Je vais commencer par le plus utile : ce que ma chaîne rapporte réellement, ligne par ligne. Vous verrez que la publicité YouTube représente moins de 20% de mes revenus, alors que c’est la seule chose dont parlent la plupart des articles sur le sujet.

Ensuite j’entre dans le détail : ce que YouTube paye vraiment pour 1000 vues en France et pourquoi une audience américaine vaut 2,6 fois plus, les deux paliers d’accès à la monétisation (dont un nouveau à 500 abonnés), et le durcissement des conditions prévu au 1er février 2027.
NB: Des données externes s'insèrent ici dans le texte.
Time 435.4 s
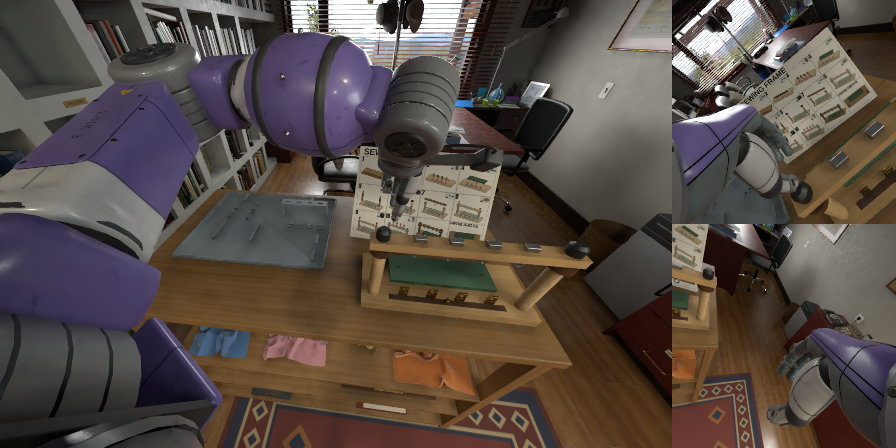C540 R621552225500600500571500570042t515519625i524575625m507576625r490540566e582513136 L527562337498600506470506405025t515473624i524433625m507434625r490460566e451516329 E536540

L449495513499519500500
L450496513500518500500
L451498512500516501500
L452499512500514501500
Ma rémunération YouTube réelle avec 10 000 abonnés

Ma chaîne Digitiz vient de passer les 10 000 abonnés, avec une petite centaine de vidéos publiées, essentiellement des tests d’outils IA et SaaS, des tutoriels et des comparatifs. J’ai débloqué la monétisation en mars 2025. Je viens de sortir une vidéo où j’ouvre mon YouTube Studio et où je détaille chaque source de revenu, chiffres à l’appui.

Voilà ce que ça donne concrètement, mois par mois :

  • Publicité YouTube : entre 300 et 400 € par mois. C’est de très loin la plus petite part de mes revenus, alors que c’est la seule dont tout le monde parle.
  • Sponsorisation : entre 500 et 800 € par vidéo sponsorisée, selon les conditions négociées. Je n’en fais pas tous les mois et j’accepte uniquement des marques dont j’utilise moi-même les outils.
  • Affiliation : plusieurs centaines d’euros par mois, en récurrent, sur la seule partie YouTube.

Au total, ma chaîne rapporte entre 2 000 et 3 000 € par mois. Avec une communauté payante en plus, ce qui est le format le plus courant dans ma thématique, une chaîne de cette taille peut viser 5 000 à 6 000 € mensuels.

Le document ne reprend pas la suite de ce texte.